Re: [Second City: Cat & Jack]
There were things that the bottle wasn’t. He knew that, because contrary (contrary being the operative word) to belief he had been in love, several times over. There had been the professor at Cambridge and before that a girl from the neighboring estate who had dropped him without a second’s hesitation when his father had rolled up to a party roaring drunk and belligerent. There had been Jen, but what had fanned out under his skin and made it feel like the nerve endings were turned inward, bathed in warmth was nothing like Jen. It wasn’t sour, it wasn’t bloody bitter. It was effervescent like champagne and it felt like infatuation, like a drug. Something to sit in a plastic chair over, and if it left cleanly when forty dollars wore off, it presumably wouldn’t matter if it did. But christ knew he didn’t care. Not at this precise moment in time.

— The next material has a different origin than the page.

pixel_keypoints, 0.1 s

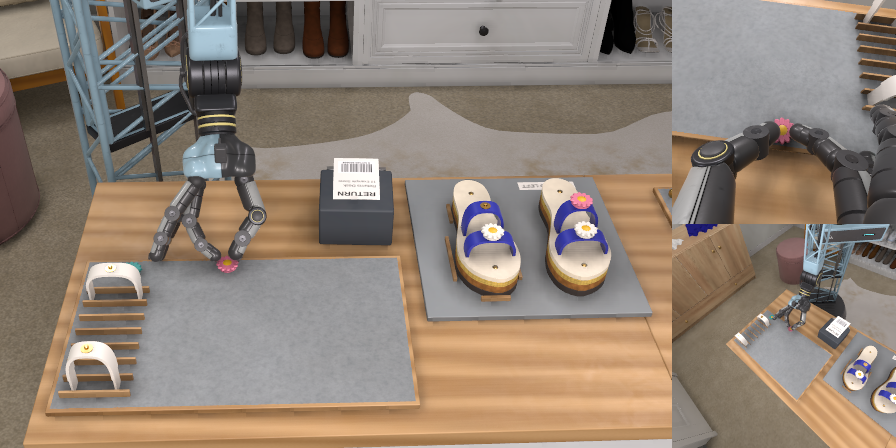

The spread of the table was littered in paper, it wasn’t cash. It wasn’t counters, chips worth thousands to throw down and this wasn’t politics on a knife-edge like the Rex. He wondered idly if she’d learned her taste for hosting games from places like this that bloody bristled power. There was more, he assumed, invested in the home of the game than the gamers, because the gamers had to trust the house to uphold the rules. He folded up the thought like paper and tucked it away rather than examine it for long.
He watched her reel away from him, weave in and out of the watchers and the gamers and had Cat ever been young, the way he remembered youth? She was lithe movement and hypnotic and he stood as relaxed as it was possible to be when a man across from you had intimated he was prepared to engineer your death and he half-watched the hand of cards nearest him, the flash of a couple of face-cards in among the mix.
But sitting down was a craving that belonged to somebody else, somebody dead. He had acquired one taste and as Cat coiled herself into the warmth and dark at his back, when he could feel her there, an expectant weight and his own pulse ticked into temporary speed, spurred by the bloom of what had been contained within glass, Jack didn’t feel particularly tempted. His pupils weren’t dilated-dark in the gloom but they weren’t pinpricks of oil on washed blue.
“Show me something else?” He turned into the place between wall and her, looked into curiosity in narrow face. “I don’t want to play.”